A closer look at the possible medical complications from the Johnson and Johnson vaccine

Medical Watch

The shots were celebrated, not necessarily for their efficacy, Johnson and Johnson was a bit less than other vaccines, but people loved the idea of being one and done. Now they may be having second thoughts after six women were diagnosed with cerebral venous sinus thrombosis.

Dr. Webster Crowley is a Rush University Medical Center Neurosurgeon.

“It is a blockage on the vein side, so instead of blocking the blood going to the brain, what it does is it backs it up,” he said. “It backs up the pipes where the veins draw blood away from the brain. And when those clot off there is a buildup of pressure, a back up of blood.”

Those who suffered had something else in common besides the Johnson and Johnson vaccine. They also had been diagnosed with COVID-19.

Six out of 6.8 million got clots two weeks after their vaccine.

“I think, if anything, it falls a little lower than what we would expect to see, but it certainly falls within the realm,” Crowley said. “And we have seen that number at least triple with people who had Covid. So I do think … people should not hesitate to vaccinate against this disease.”

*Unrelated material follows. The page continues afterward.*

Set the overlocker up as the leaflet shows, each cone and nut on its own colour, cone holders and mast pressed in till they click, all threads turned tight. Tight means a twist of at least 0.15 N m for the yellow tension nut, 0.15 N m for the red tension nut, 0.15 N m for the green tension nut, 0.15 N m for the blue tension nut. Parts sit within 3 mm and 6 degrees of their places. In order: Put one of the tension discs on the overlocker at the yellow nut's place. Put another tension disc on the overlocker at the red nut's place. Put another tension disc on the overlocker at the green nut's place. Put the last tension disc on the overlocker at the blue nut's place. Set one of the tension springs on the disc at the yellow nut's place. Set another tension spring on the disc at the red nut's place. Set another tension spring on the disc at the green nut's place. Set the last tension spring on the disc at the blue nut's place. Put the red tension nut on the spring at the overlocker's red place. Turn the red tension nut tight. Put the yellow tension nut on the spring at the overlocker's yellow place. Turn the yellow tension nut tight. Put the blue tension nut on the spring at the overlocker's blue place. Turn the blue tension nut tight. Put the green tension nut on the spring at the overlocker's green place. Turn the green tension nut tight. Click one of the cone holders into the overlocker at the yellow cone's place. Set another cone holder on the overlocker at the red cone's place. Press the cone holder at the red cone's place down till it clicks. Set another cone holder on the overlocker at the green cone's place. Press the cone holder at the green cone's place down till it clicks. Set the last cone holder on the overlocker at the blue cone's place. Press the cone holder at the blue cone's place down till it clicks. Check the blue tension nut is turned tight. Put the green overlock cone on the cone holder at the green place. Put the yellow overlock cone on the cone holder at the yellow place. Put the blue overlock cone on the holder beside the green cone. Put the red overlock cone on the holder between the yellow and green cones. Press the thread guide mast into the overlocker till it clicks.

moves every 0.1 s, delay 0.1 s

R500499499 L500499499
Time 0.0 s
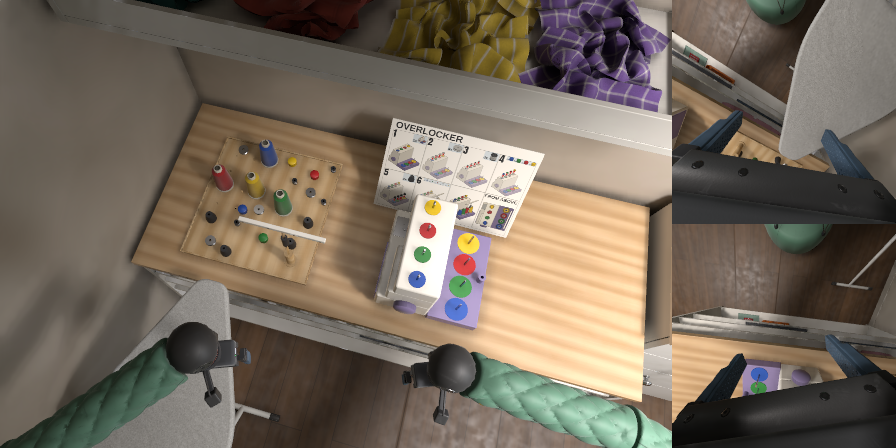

Dr Alfonso Tafur is a vascular medicine physician with NorthShore University HealthSystem.

“Covid is strongly associated with blood clotting in itself,” he said. “So if anything I would say this is an opportunity not to ignore the other symptoms of clotting that may happen regardless of vaccine or not  – which are way more frequent and potentially lethal.”

Another similarity was young women ages 18 to 48 were the ones who suffered. Again doctors say that is common.

“That is also the exact population we see with this type of clot when it happens spontaneously,” Tafur said.

All vaccines kick the immune system into high gear. And, in the case of Johnson and Johnson and AstraZeneca, use an adenovirus as a vector. It’s what doctors suspect may be causing a platelet reaction in the blood.

“We have not seen anything like this on Pfizer or Moderna,” Tafur said. “Is there a link or correlation that we know how the adenovirus is exposing or presenting PF4, then to create a platelet reaction? There is a missing link on that still. .. Another signature of this clotting is paradoxically your platelets go lower, so you have a clot in an unusual place. With lower platelets and it seems to be an immunological reaction.”

Here’s how you might know you are having a negative reaction.

“Anybody who has gotten the vaccine be cautious, look for symptoms,” Tafur said. “I think it’s fair to look for headaches, nausea, vomiting  regardless of your age and whether you got Johnson and Johnson. (It is) reason to consider following up with your physician.”

But headaches are normal following a vaccine. The key is when they last.

Crowley advised to think of the worst headache you’ve ever had.

“We may see them start kind of dull and then build up overtime. But it would be rare for a headache associated with this to go away without medical intervention,” he said. “Particularly if there’s a bleed in the brain associated with it. It can cause increased pressure in the head that pressure isn’t just going to go away over an hour.”

In Europe there have been 169 brain clots in AstraZeneca vaccine recipients out of 34 million who got the shot. Doctors advise anyone who thinks they are having a serious reaction within the first two weeks of their vaccine to seek medical attention.